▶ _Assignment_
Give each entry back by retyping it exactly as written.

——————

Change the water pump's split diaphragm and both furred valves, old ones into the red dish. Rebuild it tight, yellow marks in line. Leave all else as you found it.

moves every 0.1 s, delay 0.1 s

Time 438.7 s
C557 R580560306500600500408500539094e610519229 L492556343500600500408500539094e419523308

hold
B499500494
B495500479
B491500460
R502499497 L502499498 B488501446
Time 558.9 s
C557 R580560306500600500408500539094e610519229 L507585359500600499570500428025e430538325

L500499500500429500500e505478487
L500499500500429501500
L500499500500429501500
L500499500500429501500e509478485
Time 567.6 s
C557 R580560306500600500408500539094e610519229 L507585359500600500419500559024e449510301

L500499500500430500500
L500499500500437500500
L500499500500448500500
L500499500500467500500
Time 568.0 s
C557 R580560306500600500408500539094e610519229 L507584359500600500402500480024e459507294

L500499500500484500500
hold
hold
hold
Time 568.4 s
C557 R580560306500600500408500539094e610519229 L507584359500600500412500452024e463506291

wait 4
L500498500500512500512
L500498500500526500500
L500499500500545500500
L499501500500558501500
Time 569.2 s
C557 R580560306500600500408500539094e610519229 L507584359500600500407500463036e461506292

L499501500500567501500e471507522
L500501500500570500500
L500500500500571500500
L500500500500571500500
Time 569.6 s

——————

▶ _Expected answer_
Change the water pump's split diaphragm and both furred valves, old ones into the red dish. Rebuild it tight, yellow marks in line. Leave all else as you found it.

moves every 0.1 s, delay 0.1 s

Time 438.7 s
C557 R580560306500600500408500539094e610519229 L492556343500600500408500539094e419523308

hold
B499500494
B495500479
B491500460
R502499497 L502499498 B488501446
Time 558.9 s
C557 R580560306500600500408500539094e610519229 L507585359500600499570500428025e430538325

L500499500500429500500e505478487
L500499500500429501500
L500499500500429501500
L500499500500429501500e509478485
Time 567.6 s
C557 R580560306500600500408500539094e610519229 L507585359500600500419500559024e449510301

L500499500500430500500
L500499500500437500500
L500499500500448500500
L500499500500467500500
Time 568.0 s
C557 R580560306500600500408500539094e610519229 L507584359500600500402500480024e459507294

L500499500500484500500
hold
hold
hold
Time 568.4 s
C557 R580560306500600500408500539094e610519229 L507584359500600500412500452024e463506291

wait 4
L500498500500512500512
L500498500500526500500
L500499500500545500500
L499501500500558501500
Time 569.2 s
C557 R580560306500600500408500539094e610519229 L507584359500600500407500463036e461506292

L499501500500567501500e471507522
L500501500500570500500
L500500500500571500500
L500500500500571500500
Time 569.6 s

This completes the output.